META-INF/* — Discarded. MANIFEST.MF, LICENSE, NOTICE, DEPENDENCIES, .SF, .DSA, .RSA — none of these affect runtime behavior. The order matters: the services rule must come first since pattern matching evaluates top to bottom.
reference.conf — Concatenated. Libraries that use Typesafe Config (like Akka, which Spark uses internally) define defaults in reference.conf. Each library's defaults need to be merged into a single file so ConfigFactory.load() picks them all up.

Handling Class File Duplicates

Sometimes the conflict isn't in META-INF but in actual .class files. This happens when two dependencies bundle the same class — often shaded or relocated copies of common libraries like Guava or commons-io.

// sbt assembly output
[error] deduplicate: different file contents found in the following:
[error]   .../guava-14.0.1.jar:com/google/common/base/Strings.class
[error]   .../guava-27.0-jre.jar:com/google/common/base/Strings.class

This is a different problem. Two versions of Guava ended up on the classpath, and they contain different bytecode for the same class.

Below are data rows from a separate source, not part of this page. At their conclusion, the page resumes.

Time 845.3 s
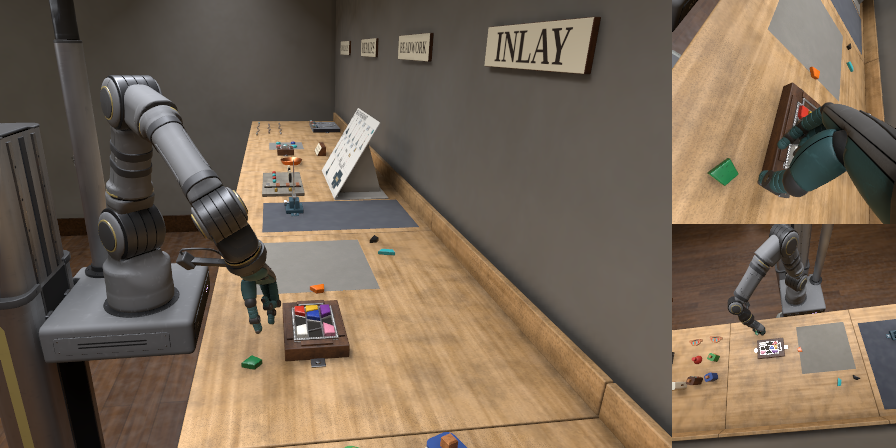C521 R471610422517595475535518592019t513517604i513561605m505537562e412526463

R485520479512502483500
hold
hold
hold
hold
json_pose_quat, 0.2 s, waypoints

Using MergeStrategy.first here silences the error but might cause runtime failures if the wrong version wins.

The better fix is to resolve the version conflict at the dependency level:

// build.sbt
dependencyOverrides += "com.google.guava" % "guava" % "27.0-jre"

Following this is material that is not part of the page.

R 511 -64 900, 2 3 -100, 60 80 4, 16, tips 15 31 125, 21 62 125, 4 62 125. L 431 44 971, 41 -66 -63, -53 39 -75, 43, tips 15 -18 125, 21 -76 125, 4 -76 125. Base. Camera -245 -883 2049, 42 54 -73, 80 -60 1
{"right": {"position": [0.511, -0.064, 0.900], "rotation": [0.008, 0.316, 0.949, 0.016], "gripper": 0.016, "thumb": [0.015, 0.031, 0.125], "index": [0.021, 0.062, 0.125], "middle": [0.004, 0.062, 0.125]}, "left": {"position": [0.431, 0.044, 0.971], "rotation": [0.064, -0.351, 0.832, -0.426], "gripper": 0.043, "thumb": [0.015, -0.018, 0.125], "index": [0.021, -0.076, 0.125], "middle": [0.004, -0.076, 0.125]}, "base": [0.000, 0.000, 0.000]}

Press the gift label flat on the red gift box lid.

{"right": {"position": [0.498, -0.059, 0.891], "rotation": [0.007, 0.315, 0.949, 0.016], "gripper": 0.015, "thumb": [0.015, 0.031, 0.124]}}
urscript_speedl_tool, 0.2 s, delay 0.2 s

dependencyOverrides forces sbt to use a single version of the library across the entire dependency tree. This eliminates the duplicate class before sbt-assembly even sees it.

Use MergeStrategy.first for class conflicts only as a last resort — when you've confirmed the classes are functionally identical or when you can't resolve the version conflict upstream.

Spark with provided Scope

If your Spark dependencies are marked as provided (which they should be for cluster deployments), most of these conflicts go away. The Spark jars and their transitive dependencies aren't included in the fat jar at all — they're supplied by the cluster at runtime.

// build.sbt
libraryDependencies ++= Seq(
  "org.apache.spark" %% "spark-sql" % "3.4.1" % "provided",
)

With provided scope, your fat jar contains only your code and your non-Spark dependencies. This dramatically reduces both jar size and merge conflicts. The merge strategy still matters for conflicts among your remaining dependencies, but you're dealing with far fewer of them.

Putting It Together

A complete build.sbt for a Spark project that builds a fat jar:

// build.sbt
name := "myproject"

scalaVersion := "2.13.11"
val sparkVersion = "3.4.1"

libraryDependencies ++= Seq(
  "org.apache.spark" %% "spark-sql" % sparkVersion % "provided",
  "com.lihaoyi" %% "utest" % "0.8.1" % "test",
)

testFrameworks += new TestFramework("utest.runner.Framework")

assembly / assemblyMergeStrategy := {
  case PathList("META-INF", "services", _*)  => MergeStrategy.concat
  case PathList("META-INF", _*)              => MergeStrategy.discard
  case "reference.conf"                      => MergeStrategy.concat
  case x =>
    val oldStrategy = (assembly / assemblyMergeStrategy).value
    oldStrategy(x)
}

This handles the vast majority of Spark assembly conflicts. If you hit a new conflict, the error message tells you exactly which files collide — add a targeted rule for that path rather than broadening an existing one.

Debugging Merge Conflicts

When you hit a new conflict and aren't sure which strategy to use, check what the conflicting files actually contain:

// Run from your project root
jar tf path/to/dependency.jar | grep "conflicting/path"

If the files are identical, deduplicate (the default) would have passed — so the files differ. Look at the content to decide:

Text files with additive content (service registrations, config) → concat
Metadata you don't need (manifests, licenses, signatures) → discard
Class files → Fix the version conflict with dependencyOverrides first, fall back to first if needed

Avoid using first or last as a blanket strategy. They silence errors but can hide real problems — like shipping a jar with the wrong version of a transitive class that causes a NoSuchMethodError in production.